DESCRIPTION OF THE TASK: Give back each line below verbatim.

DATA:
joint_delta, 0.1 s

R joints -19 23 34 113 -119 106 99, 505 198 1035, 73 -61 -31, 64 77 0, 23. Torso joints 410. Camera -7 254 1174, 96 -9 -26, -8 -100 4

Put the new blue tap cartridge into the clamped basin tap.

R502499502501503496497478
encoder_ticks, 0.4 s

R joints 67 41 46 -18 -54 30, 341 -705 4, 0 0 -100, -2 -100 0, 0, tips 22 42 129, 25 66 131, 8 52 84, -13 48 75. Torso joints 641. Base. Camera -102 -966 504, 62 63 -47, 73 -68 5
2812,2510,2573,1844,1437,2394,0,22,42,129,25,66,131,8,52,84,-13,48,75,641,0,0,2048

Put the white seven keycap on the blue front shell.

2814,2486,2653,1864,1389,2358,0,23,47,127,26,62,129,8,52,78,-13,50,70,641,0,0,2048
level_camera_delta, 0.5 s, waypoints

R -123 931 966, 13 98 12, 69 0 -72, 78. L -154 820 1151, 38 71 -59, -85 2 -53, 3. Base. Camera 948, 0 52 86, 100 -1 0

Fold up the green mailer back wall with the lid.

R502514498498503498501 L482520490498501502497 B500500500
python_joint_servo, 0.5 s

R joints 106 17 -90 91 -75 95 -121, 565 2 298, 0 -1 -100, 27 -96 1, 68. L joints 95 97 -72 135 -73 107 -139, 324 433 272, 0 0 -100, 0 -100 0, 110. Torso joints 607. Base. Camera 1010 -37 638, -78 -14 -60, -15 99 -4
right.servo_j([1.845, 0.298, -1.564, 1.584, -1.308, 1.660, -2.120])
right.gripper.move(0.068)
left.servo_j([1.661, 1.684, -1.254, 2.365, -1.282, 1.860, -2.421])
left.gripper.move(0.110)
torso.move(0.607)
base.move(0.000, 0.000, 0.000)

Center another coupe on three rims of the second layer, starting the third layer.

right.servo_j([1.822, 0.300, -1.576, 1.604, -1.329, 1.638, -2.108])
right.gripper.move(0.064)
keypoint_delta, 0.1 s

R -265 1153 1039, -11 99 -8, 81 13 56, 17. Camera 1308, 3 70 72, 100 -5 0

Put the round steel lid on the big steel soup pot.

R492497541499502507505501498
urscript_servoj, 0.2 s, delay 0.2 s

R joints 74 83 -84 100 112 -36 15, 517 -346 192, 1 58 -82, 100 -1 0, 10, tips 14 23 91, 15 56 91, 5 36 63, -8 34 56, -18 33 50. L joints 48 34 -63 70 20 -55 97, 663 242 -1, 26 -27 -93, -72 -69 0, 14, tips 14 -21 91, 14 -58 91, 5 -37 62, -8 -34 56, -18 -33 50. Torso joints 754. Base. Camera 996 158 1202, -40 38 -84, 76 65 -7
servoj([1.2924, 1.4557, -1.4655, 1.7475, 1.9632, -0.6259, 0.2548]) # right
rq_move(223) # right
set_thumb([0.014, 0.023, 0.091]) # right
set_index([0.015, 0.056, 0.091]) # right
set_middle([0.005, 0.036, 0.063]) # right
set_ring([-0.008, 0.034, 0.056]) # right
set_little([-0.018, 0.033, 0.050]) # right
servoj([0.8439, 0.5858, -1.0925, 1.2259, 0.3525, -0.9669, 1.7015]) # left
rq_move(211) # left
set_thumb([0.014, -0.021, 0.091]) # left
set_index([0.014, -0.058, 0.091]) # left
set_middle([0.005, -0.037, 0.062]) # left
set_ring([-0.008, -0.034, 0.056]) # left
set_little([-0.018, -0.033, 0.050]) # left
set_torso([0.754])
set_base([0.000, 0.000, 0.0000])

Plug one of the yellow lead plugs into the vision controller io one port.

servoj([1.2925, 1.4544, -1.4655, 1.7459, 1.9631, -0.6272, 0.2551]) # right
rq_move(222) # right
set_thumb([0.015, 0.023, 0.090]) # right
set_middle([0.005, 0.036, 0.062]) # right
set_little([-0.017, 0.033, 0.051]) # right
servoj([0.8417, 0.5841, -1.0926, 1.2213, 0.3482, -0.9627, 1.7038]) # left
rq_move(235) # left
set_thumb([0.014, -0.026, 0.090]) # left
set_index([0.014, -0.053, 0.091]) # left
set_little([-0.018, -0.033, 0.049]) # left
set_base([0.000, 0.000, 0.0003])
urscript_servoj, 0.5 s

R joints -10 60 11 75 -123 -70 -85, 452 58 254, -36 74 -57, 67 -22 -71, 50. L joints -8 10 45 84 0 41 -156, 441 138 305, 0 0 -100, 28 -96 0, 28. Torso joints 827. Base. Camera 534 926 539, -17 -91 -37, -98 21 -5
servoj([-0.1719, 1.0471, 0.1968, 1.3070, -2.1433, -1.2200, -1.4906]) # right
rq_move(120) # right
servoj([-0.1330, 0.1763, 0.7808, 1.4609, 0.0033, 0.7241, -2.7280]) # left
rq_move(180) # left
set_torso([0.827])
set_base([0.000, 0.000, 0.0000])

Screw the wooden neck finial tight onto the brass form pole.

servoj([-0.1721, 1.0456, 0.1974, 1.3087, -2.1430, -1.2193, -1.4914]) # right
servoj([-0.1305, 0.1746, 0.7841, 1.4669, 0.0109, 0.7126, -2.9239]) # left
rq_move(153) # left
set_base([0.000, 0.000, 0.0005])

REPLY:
joint_delta, 0.1 s

R joints -19 23 34 113 -119 106 99, 505 198 1035, 73 -61 -31, 64 77 0, 23. Torso joints 410. Camera -7 254 1174, 96 -9 -26, -8 -100 4

Put the new blue tap cartridge into the clamped basin tap.

R502499502501503496497478
encoder_ticks, 0.4 s

R joints 67 41 46 -18 -54 30, 341 -705 4, 0 0 -100, -2 -100 0, 0, tips 22 42 129, 25 66 131, 8 52 84, -13 48 75. Torso joints 641. Base. Camera -102 -966 504, 62 63 -47, 73 -68 5
2812,2510,2573,1844,1437,2394,0,22,42,129,25,66,131,8,52,84,-13,48,75,641,0,0,2048

Put the white seven keycap on the blue front shell.

2814,2486,2653,1864,1389,2358,0,23,47,127,26,62,129,8,52,78,-13,50,70,641,0,0,2048
level_camera_delta, 0.5 s, waypoints

R -123 931 966, 13 98 12, 69 0 -72, 78. L -154 820 1151, 38 71 -59, -85 2 -53, 3. Base. Camera 948, 0 52 86, 100 -1 0

Fold up the green mailer back wall with the lid.

R502514498498503498501 L482520490498501502497 B500500500
python_joint_servo, 0.5 s

R joints 106 17 -90 91 -75 95 -121, 565 2 298, 0 -1 -100, 27 -96 1, 68. L joints 95 97 -72 135 -73 107 -139, 324 433 272, 0 0 -100, 0 -100 0, 110. Torso joints 607. Base. Camera 1010 -37 638, -78 -14 -60, -15 99 -4
right.servo_j([1.845, 0.298, -1.564, 1.584, -1.308, 1.660, -2.120])
right.gripper.move(0.068)
left.servo_j([1.661, 1.684, -1.254, 2.365, -1.282, 1.860, -2.421])
left.gripper.move(0.110)
torso.move(0.607)
base.move(0.000, 0.000, 0.000)

Center another coupe on three rims of the second layer, starting the third layer.

right.servo_j([1.822, 0.300, -1.576, 1.604, -1.329, 1.638, -2.108])
right.gripper.move(0.064)
keypoint_delta, 0.1 s

R -265 1153 1039, -11 99 -8, 81 13 56, 17. Camera 1308, 3 70 72, 100 -5 0

Put the round steel lid on the big steel soup pot.

R492497541499502507505501498
urscript_servoj, 0.2 s, delay 0.2 s

R joints 74 83 -84 100 112 -36 15, 517 -346 192, 1 58 -82, 100 -1 0, 10, tips 14 23 91, 15 56 91, 5 36 63, -8 34 56, -18 33 50. L joints 48 34 -63 70 20 -55 97, 663 242 -1, 26 -27 -93, -72 -69 0, 14, tips 14 -21 91, 14 -58 91, 5 -37 62, -8 -34 56, -18 -33 50. Torso joints 754. Base. Camera 996 158 1202, -40 38 -84, 76 65 -7
servoj([1.2924, 1.4557, -1.4655, 1.7475, 1.9632, -0.6259, 0.2548]) # right
rq_move(223) # right
set_thumb([0.014, 0.023, 0.091]) # right
set_index([0.015, 0.056, 0.091]) # right
set_middle([0.005, 0.036, 0.063]) # right
set_ring([-0.008, 0.034, 0.056]) # right
set_little([-0.018, 0.033, 0.050]) # right
servoj([0.8439, 0.5858, -1.0925, 1.2259, 0.3525, -0.9669, 1.7015]) # left
rq_move(211) # left
set_thumb([0.014, -0.021, 0.091]) # left
set_index([0.014, -0.058, 0.091]) # left
set_middle([0.005, -0.037, 0.062]) # left
set_ring([-0.008, -0.034, 0.056]) # left
set_little([-0.018, -0.033, 0.050]) # left
set_torso([0.754])
set_base([0.000, 0.000, 0.0000])

Plug one of the yellow lead plugs into the vision controller io one port.

servoj([1.2925, 1.4544, -1.4655, 1.7459, 1.9631, -0.6272, 0.2551]) # right
rq_move(222) # right
set_thumb([0.015, 0.023, 0.090]) # right
set_middle([0.005, 0.036, 0.062]) # right
set_little([-0.017, 0.033, 0.051]) # right
servoj([0.8417, 0.5841, -1.0926, 1.2213, 0.3482, -0.9627, 1.7038]) # left
rq_move(235) # left
set_thumb([0.014, -0.026, 0.090]) # left
set_index([0.014, -0.053, 0.091]) # left
set_little([-0.018, -0.033, 0.049]) # left
set_base([0.000, 0.000, 0.0003])
urscript_servoj, 0.5 s

R joints -10 60 11 75 -123 -70 -85, 452 58 254, -36 74 -57, 67 -22 -71, 50. L joints -8 10 45 84 0 41 -156, 441 138 305, 0 0 -100, 28 -96 0, 28. Torso joints 827. Base. Camera 534 926 539, -17 -91 -37, -98 21 -5
servoj([-0.1719, 1.0471, 0.1968, 1.3070, -2.1433, -1.2200, -1.4906]) # right
rq_move(120) # right
servoj([-0.1330, 0.1763, 0.7808, 1.4609, 0.0033, 0.7241, -2.7280]) # left
rq_move(180) # left
set_torso([0.827])
set_base([0.000, 0.000, 0.0000])

Screw the wooden neck finial tight onto the brass form pole.

servoj([-0.1721, 1.0456, 0.1974, 1.3087, -2.1430, -1.2193, -1.4914]) # right
servoj([-0.1305, 0.1746, 0.7841, 1.4669, 0.0109, 0.7126, -2.9239]) # left
rq_move(153) # left
set_base([0.000, 0.000, 0.0005])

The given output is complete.